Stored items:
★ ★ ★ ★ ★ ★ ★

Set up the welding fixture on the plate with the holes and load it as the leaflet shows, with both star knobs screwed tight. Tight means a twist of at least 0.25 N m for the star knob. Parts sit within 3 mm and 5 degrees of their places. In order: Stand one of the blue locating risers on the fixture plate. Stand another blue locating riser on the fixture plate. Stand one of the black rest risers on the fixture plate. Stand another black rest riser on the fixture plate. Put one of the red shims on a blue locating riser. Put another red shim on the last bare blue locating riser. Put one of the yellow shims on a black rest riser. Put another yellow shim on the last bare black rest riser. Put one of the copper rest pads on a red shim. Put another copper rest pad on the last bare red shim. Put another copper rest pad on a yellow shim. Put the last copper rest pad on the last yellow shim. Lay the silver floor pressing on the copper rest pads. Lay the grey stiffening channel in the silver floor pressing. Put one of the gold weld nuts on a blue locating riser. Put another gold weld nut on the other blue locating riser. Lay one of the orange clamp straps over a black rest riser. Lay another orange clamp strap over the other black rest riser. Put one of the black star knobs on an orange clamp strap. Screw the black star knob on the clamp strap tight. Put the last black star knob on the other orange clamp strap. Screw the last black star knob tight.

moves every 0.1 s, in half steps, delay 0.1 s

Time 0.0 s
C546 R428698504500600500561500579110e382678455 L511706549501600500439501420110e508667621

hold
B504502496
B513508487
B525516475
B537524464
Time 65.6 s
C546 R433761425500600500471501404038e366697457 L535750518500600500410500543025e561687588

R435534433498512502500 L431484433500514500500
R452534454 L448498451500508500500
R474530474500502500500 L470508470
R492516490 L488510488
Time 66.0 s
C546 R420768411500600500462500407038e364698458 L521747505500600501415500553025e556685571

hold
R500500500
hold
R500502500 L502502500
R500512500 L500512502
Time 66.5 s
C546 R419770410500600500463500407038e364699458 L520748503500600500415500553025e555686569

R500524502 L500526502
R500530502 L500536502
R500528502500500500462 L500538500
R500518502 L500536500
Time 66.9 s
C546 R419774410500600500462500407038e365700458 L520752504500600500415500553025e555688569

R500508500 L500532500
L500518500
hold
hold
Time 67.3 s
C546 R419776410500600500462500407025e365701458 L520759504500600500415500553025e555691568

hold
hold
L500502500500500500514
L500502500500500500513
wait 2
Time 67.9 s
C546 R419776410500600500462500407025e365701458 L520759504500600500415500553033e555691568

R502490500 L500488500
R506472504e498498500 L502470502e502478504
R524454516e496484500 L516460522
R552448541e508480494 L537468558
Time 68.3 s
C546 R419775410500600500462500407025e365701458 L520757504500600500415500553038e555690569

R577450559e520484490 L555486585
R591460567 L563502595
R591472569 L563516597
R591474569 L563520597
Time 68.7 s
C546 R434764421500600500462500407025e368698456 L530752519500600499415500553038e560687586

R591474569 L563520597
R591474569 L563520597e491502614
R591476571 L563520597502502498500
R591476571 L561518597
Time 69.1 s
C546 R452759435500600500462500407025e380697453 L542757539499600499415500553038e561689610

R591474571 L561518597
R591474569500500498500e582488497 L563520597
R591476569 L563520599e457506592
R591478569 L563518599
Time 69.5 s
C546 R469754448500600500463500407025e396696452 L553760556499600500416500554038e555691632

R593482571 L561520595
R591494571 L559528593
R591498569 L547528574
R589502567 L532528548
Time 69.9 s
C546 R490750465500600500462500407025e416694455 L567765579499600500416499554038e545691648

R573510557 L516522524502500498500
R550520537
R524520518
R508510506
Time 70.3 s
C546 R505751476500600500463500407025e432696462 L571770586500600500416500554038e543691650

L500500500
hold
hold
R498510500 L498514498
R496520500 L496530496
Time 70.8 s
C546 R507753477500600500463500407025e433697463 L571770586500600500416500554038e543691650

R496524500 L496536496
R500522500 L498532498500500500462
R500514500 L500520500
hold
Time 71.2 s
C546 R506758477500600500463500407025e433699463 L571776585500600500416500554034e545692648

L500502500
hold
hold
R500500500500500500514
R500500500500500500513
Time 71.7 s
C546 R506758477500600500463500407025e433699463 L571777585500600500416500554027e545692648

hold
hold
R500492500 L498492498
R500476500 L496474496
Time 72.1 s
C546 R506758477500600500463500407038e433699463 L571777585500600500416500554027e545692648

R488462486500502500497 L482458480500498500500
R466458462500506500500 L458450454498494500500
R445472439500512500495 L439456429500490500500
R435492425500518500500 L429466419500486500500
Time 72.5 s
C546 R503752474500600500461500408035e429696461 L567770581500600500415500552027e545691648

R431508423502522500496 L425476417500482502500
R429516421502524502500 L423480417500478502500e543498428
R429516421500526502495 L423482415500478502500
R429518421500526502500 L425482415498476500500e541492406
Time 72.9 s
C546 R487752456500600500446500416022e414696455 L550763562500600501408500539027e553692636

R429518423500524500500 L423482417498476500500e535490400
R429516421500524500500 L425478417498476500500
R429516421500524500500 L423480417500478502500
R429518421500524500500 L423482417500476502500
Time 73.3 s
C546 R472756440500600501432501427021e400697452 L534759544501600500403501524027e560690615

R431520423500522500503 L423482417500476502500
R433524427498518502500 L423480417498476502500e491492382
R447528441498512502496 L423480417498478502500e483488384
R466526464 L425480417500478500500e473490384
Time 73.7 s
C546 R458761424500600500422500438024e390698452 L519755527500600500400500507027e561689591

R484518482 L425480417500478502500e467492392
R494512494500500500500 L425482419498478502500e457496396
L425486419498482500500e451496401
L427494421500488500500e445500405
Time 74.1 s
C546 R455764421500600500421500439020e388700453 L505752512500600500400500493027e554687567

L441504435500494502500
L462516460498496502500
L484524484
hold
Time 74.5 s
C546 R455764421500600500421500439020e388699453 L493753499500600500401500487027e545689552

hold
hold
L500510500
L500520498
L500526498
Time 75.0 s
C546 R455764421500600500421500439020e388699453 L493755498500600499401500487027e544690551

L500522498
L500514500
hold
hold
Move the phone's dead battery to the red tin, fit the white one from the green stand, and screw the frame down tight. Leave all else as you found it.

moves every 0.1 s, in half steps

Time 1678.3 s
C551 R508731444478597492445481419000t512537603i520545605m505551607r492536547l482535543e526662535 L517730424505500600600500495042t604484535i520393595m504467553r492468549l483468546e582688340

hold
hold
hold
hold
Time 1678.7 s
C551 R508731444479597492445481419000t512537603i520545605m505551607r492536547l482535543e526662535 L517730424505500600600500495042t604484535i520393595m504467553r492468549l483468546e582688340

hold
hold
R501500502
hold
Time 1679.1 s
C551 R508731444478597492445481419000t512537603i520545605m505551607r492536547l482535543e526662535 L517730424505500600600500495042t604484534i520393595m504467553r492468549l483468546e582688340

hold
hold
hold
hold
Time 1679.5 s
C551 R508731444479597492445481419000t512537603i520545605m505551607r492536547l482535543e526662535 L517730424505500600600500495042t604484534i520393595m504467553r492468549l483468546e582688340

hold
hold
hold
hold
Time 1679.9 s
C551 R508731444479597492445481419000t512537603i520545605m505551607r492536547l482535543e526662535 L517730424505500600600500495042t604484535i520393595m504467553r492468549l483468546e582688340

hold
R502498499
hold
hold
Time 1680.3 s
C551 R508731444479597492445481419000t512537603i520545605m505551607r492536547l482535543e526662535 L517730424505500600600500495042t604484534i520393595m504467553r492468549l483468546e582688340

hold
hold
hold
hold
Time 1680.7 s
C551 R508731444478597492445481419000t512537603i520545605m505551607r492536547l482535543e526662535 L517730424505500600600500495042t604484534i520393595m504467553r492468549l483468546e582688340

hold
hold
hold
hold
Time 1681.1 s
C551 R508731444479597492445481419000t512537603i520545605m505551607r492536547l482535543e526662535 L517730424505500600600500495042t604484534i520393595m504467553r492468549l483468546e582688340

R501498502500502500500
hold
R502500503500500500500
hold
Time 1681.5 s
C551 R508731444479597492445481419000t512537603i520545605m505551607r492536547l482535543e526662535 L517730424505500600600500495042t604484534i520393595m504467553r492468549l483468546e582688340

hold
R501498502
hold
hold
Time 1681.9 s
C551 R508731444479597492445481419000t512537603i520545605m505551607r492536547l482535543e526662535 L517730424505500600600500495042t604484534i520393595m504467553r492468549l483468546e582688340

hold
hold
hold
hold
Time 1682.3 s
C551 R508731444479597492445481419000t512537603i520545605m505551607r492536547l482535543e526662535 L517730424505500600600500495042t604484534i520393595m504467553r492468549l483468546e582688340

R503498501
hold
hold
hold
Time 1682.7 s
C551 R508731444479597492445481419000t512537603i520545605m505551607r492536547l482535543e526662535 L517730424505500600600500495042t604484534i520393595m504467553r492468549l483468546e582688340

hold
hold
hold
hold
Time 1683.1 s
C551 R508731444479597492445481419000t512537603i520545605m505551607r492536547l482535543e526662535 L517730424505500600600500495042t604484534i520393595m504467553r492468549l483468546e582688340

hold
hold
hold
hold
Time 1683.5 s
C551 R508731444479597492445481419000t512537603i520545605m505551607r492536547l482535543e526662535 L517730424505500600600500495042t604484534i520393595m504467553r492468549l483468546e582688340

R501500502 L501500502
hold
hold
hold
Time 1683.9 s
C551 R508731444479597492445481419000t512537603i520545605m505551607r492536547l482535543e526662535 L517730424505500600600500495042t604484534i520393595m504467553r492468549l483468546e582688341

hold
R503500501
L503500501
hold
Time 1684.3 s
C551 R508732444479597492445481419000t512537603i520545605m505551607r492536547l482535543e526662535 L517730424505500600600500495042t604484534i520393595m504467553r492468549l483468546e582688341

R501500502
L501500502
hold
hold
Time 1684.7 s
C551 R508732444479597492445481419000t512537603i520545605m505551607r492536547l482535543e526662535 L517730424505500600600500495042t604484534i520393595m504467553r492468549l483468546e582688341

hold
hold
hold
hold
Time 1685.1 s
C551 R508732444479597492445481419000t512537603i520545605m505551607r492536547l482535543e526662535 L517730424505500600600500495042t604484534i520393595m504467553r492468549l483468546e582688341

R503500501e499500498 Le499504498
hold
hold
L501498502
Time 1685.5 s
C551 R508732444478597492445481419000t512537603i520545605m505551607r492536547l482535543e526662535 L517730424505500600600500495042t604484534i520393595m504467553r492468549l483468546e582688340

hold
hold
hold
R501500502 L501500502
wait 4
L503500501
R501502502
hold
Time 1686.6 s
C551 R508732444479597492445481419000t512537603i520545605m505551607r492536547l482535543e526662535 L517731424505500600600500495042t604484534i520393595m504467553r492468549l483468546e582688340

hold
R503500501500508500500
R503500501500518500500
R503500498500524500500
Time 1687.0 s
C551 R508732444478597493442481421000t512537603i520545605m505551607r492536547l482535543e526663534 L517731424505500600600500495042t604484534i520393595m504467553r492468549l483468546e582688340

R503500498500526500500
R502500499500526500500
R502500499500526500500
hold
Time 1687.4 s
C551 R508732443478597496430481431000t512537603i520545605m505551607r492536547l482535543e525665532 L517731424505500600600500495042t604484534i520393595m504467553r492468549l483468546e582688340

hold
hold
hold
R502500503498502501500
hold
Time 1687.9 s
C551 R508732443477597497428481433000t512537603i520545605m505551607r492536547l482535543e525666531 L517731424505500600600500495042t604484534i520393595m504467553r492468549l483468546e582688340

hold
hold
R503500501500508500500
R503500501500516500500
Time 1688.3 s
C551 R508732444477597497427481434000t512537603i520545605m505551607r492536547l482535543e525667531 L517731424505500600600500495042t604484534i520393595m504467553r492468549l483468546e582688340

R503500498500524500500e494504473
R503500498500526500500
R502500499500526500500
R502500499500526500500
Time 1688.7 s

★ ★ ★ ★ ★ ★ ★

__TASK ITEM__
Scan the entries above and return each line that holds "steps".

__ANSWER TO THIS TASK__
moves every 0.1 s, in half steps, delay 0.1 s
moves every 0.1 s, in half steps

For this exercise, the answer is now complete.